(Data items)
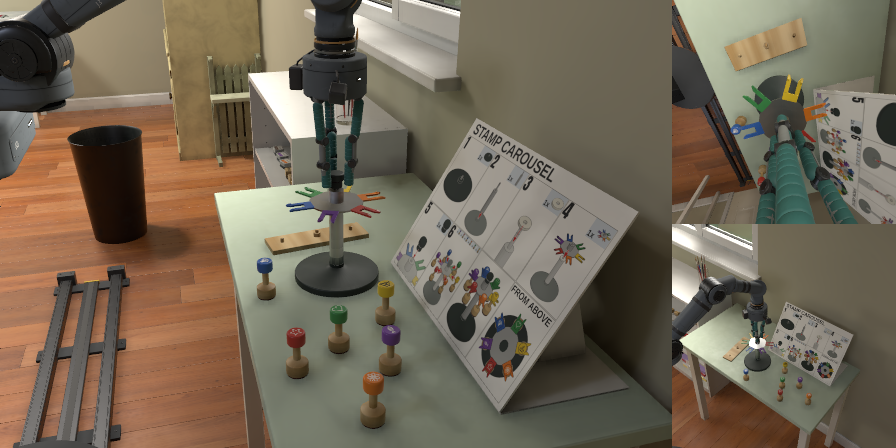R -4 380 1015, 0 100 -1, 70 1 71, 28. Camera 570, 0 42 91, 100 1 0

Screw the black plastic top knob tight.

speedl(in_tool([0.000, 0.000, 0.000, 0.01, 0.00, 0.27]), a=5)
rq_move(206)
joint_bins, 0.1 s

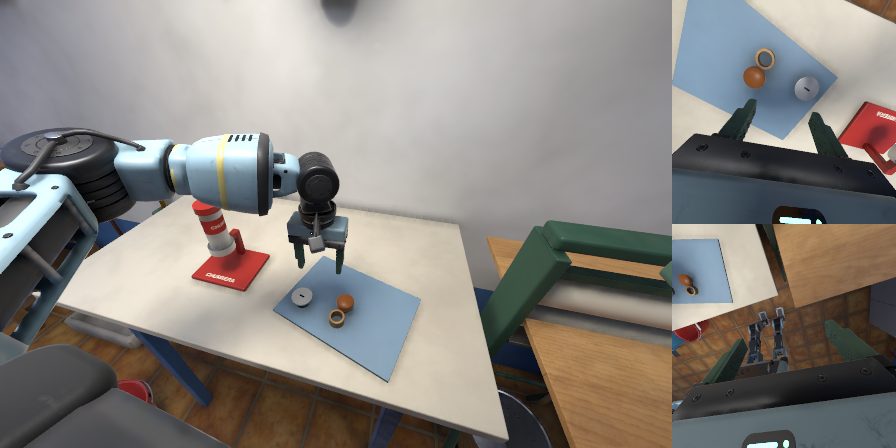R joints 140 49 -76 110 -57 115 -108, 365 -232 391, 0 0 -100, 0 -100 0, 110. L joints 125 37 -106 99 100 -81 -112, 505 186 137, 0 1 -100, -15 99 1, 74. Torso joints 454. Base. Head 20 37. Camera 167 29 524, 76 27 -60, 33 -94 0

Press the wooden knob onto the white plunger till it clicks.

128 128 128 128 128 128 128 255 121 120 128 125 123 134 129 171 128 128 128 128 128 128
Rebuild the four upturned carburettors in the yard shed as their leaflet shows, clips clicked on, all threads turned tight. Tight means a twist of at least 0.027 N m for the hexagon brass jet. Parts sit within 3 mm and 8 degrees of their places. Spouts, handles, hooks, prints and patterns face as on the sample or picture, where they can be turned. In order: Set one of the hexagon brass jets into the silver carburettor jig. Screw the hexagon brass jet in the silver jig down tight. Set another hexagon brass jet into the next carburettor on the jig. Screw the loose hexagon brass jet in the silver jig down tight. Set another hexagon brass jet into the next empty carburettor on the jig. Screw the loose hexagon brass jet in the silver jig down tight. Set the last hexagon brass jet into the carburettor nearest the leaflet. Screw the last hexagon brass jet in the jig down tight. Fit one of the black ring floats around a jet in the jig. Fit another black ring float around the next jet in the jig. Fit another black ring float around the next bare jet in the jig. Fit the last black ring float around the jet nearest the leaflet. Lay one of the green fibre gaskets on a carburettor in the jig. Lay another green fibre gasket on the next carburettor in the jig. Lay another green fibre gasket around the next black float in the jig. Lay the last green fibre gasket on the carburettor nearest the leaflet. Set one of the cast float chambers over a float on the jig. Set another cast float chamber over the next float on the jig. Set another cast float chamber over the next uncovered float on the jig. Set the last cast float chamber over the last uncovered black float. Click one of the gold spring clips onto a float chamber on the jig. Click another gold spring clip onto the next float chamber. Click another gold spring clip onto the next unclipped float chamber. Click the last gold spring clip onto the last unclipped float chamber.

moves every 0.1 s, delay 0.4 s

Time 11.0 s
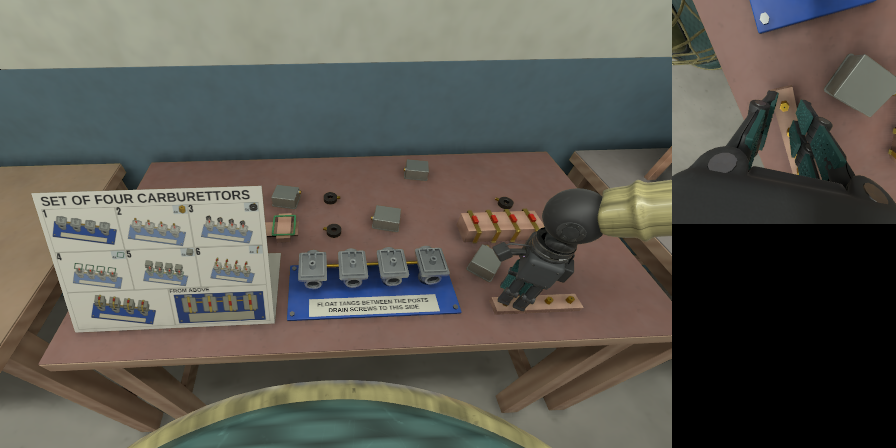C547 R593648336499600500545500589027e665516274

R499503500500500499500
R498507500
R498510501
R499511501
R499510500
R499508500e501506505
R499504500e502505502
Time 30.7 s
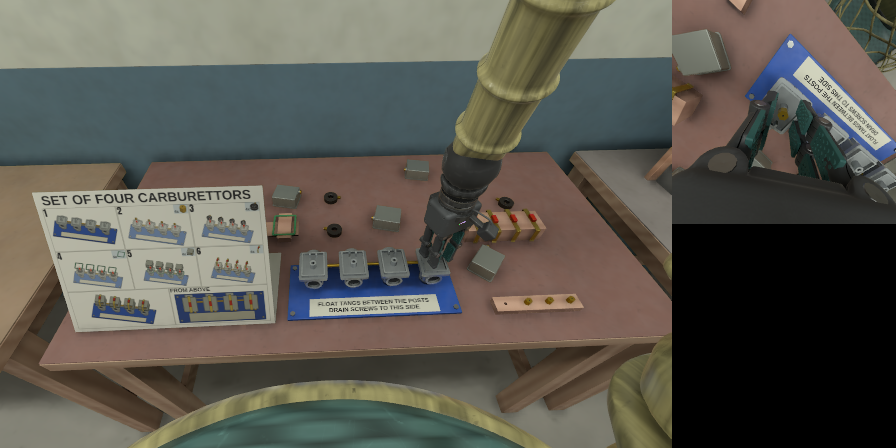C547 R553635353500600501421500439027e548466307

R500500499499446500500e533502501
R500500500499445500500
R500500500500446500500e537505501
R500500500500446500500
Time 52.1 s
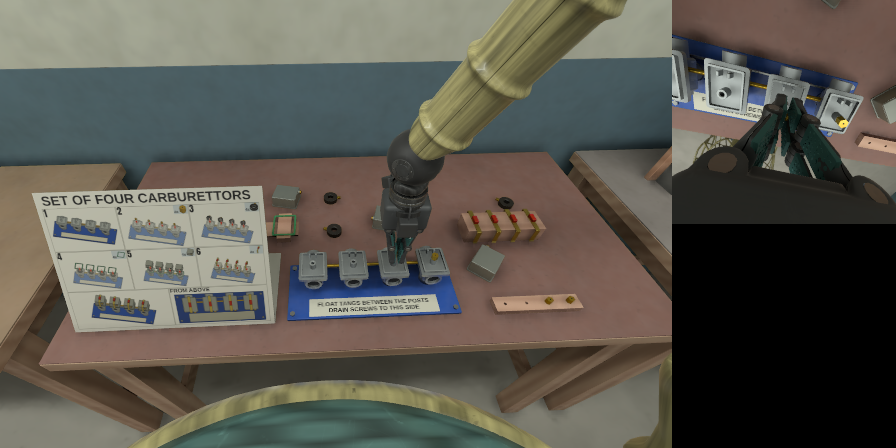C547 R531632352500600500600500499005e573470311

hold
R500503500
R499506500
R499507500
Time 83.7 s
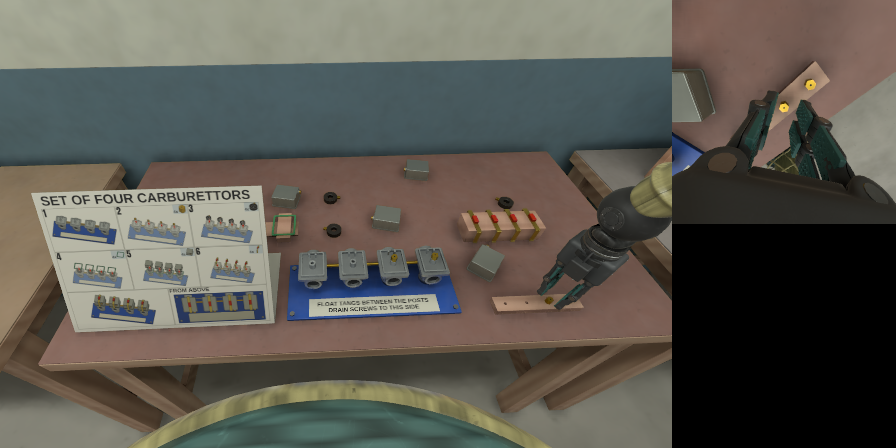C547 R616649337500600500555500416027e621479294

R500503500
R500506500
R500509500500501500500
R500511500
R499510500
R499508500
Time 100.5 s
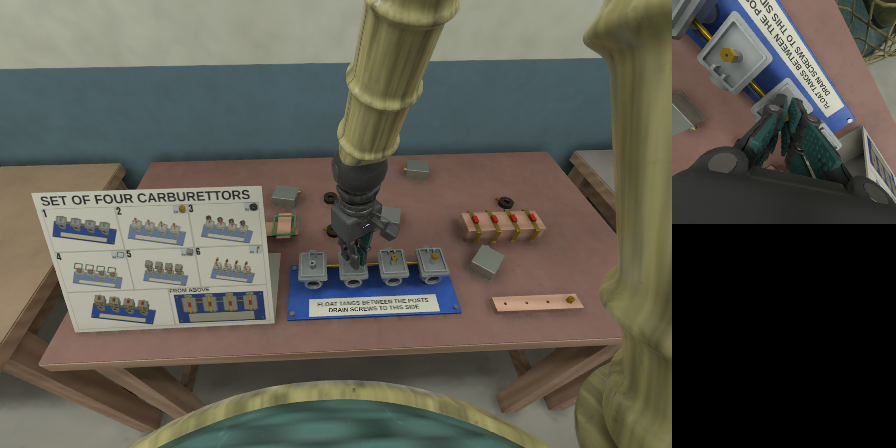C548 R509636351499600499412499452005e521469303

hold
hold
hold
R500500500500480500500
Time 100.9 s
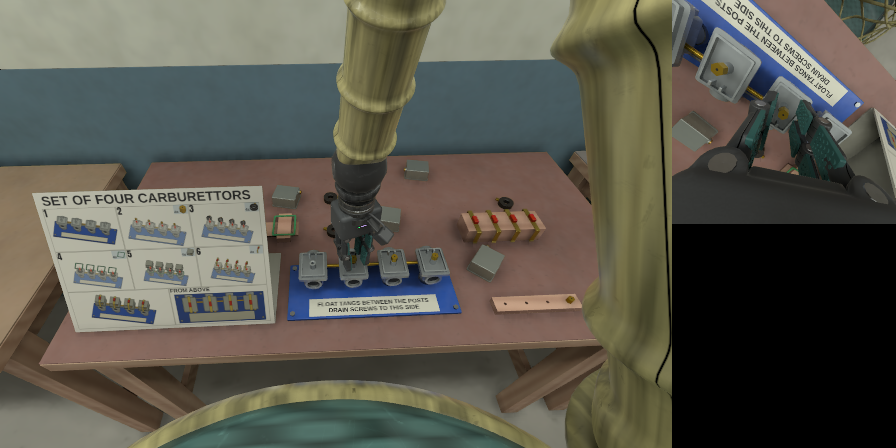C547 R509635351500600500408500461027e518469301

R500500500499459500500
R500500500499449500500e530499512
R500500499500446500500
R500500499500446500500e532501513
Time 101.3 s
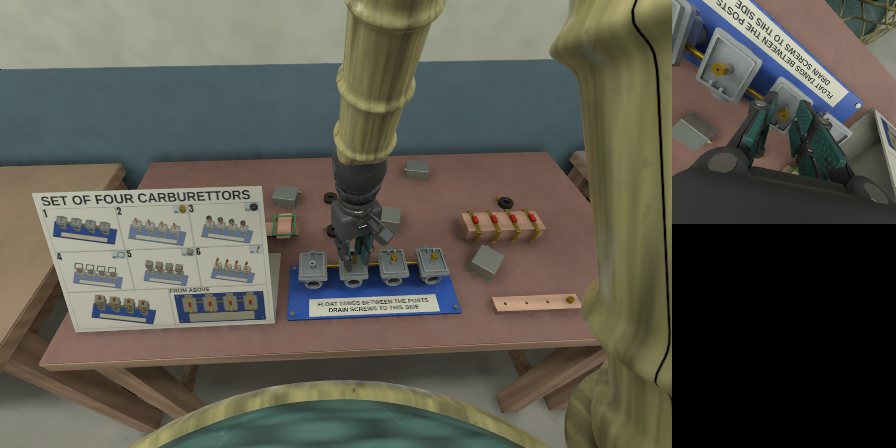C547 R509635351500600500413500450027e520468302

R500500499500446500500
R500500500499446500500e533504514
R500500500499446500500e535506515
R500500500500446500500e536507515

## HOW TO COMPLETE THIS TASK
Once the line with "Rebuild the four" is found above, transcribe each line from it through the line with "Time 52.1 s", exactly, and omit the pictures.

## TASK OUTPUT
Rebuild the four upturned carburettors in the yard shed as their leaflet shows, clips clicked on, all threads turned tight. Tight means a twist of at least 0.027 N m for the hexagon brass jet. Parts sit within 3 mm and 8 degrees of their places. Spouts, handles, hooks, prints and patterns face as on the sample or picture, where they can be turned. In order: Set one of the hexagon brass jets into the silver carburettor jig. Screw the hexagon brass jet in the silver jig down tight. Set another hexagon brass jet into the next carburettor on the jig. Screw the loose hexagon brass jet in the silver jig down tight. Set another hexagon brass jet into the next empty carburettor on the jig. Screw the loose hexagon brass jet in the silver jig down tight. Set the last hexagon brass jet into the carburettor nearest the leaflet. Screw the last hexagon brass jet in the jig down tight. Fit one of the black ring floats around a jet in the jig. Fit another black ring float around the next jet in the jig. Fit another black ring float around the next bare jet in the jig. Fit the last black ring float around the jet nearest the leaflet. Lay one of the green fibre gaskets on a carburettor in the jig. Lay another green fibre gasket on the next carburettor in the jig. Lay another green fibre gasket around the next black float in the jig. Lay the last green fibre gasket on the carburettor nearest the leaflet. Set one of the cast float chambers over a float on the jig. Set another cast float chamber over the next float on the jig. Set another cast float chamber over the next uncovered float on the jig. Set the last cast float chamber over the last uncovered black float. Click one of the gold spring clips onto a float chamber on the jig. Click another gold spring clip onto the next float chamber. Click another gold spring clip onto the next unclipped float chamber. Click the last gold spring clip onto the last unclipped float chamber.

moves every 0.1 s, delay 0.4 s

Time 11.0 s
C547 R593648336499600500545500589027e665516274

R499503500500500499500
R498507500
R498510501
R499511501
R499510500
R499508500e501506505
R499504500e502505502
Time 30.7 s
C547 R553635353500600501421500439027e548466307

R500500499499446500500e533502501
R500500500499445500500
R500500500500446500500e537505501
R500500500500446500500
Time 52.1 s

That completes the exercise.